Sin embargo, era más fácil decirlo que hacerlo. ¿Qué le había hecho el demonio para dejarla tan indefensa? Lo peor de todo era que la sensación de indefensión estaba mermando sus poderes de Cazadora a medida que la asaltaban los recuerdos de su muerte.

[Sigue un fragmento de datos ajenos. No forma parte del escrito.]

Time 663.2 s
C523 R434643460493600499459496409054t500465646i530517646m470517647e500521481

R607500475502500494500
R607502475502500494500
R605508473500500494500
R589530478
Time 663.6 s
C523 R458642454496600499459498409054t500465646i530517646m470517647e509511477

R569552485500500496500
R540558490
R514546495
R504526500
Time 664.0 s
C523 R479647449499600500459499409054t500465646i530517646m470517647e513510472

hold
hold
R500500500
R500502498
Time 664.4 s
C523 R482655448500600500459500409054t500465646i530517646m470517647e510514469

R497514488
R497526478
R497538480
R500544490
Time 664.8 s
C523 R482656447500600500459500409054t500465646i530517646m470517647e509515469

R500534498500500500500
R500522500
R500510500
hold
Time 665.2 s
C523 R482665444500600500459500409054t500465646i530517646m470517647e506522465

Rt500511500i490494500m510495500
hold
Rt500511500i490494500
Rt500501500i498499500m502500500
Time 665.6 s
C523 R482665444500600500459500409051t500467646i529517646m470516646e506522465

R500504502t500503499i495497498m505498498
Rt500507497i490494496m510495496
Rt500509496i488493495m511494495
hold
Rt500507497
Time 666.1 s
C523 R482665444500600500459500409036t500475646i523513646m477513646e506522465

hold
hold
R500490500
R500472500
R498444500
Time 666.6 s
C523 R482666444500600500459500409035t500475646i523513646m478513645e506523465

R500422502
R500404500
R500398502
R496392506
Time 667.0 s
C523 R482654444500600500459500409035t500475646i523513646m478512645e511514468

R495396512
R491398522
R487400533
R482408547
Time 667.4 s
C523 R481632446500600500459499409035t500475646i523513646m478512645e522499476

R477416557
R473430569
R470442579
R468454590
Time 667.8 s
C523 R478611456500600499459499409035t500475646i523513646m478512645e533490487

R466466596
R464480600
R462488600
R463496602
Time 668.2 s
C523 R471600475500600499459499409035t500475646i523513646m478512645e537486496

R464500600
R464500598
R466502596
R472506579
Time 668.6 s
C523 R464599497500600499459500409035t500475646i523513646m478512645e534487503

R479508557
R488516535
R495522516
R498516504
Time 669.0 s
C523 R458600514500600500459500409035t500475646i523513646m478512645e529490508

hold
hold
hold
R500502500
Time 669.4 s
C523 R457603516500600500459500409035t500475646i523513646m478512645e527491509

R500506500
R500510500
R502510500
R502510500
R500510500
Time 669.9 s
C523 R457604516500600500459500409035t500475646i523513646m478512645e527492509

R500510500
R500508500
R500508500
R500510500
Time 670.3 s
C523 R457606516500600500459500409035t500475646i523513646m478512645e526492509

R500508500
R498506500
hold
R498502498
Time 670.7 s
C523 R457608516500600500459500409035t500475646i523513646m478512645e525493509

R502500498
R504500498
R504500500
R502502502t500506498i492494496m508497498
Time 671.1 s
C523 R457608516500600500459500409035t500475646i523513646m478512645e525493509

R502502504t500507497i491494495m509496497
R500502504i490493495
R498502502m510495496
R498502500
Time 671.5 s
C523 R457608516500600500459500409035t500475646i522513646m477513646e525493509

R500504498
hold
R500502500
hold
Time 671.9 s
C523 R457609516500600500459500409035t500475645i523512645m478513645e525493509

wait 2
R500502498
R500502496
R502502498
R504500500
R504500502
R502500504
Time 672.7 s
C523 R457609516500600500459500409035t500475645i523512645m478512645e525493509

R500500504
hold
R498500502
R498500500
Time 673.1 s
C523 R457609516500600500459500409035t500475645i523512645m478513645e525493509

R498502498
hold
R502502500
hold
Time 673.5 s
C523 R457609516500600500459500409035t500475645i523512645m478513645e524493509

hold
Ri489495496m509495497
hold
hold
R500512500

Tranquila, Sam, concéntrate, se dijo.
Ojalá pudiera…
Otra sombra cayó sobre ella.
Sam hizo una mueca cuando alguien la obligó a rodar para ponerla de espaldas. Al levantar la vista, se encontró con la cara perfecta de un ángel rubio. La mujer era delgada como un palo, pero atlética, y podría pasar por una amazona. Su rasgo más inquietante eran los ojos, de un castaño oscuro con vetas amarillas que parecían girar en torno a las pupilas.
¿Era otro demonio?
La recién llegada la miró directamente a los ojos y en su interior algo se rompió como el cristal. En una milésima de segundo pasó de estar paralizada a liberarse de lo que le hubiera hecho el demonio.
Con la sangre corriéndole por las venas, Sam se puso en pie de un salto e hizo ademán de abalanzarse sobre el demonio, pero la mujer la cogió de la cintura y se lo impidió.
—Cael se encargará de él.
Sí, claro, ¿qué pensaba, que iba a olvidar el tema después de lo que le había hecho?
—Y una mierda. Esto es personal.
—Más de lo que crees, Sam. No te acerques.
¿Cómo sabía su nombre? La sorpresa la inmovilizó mientras veía el pasado de Amaranda. La vio de niña, creciendo en Seattle en el negocio familiar, jugando con su hermana. Pero lo más sorprendente fue ver a su familia.
¡Era una daimon!
Y algo más.
Algo…
Intentó ahondar en su mente, pero Amaranda la soltó antes de que pudiera obtener más detalles. Lázaro se volvió hacia ellas y se percató de que Sam estaba de pie. Corrió hacia ella, pero Cael lo agarró con fuerza por detrás y lo tiró al suelo sin miramientos.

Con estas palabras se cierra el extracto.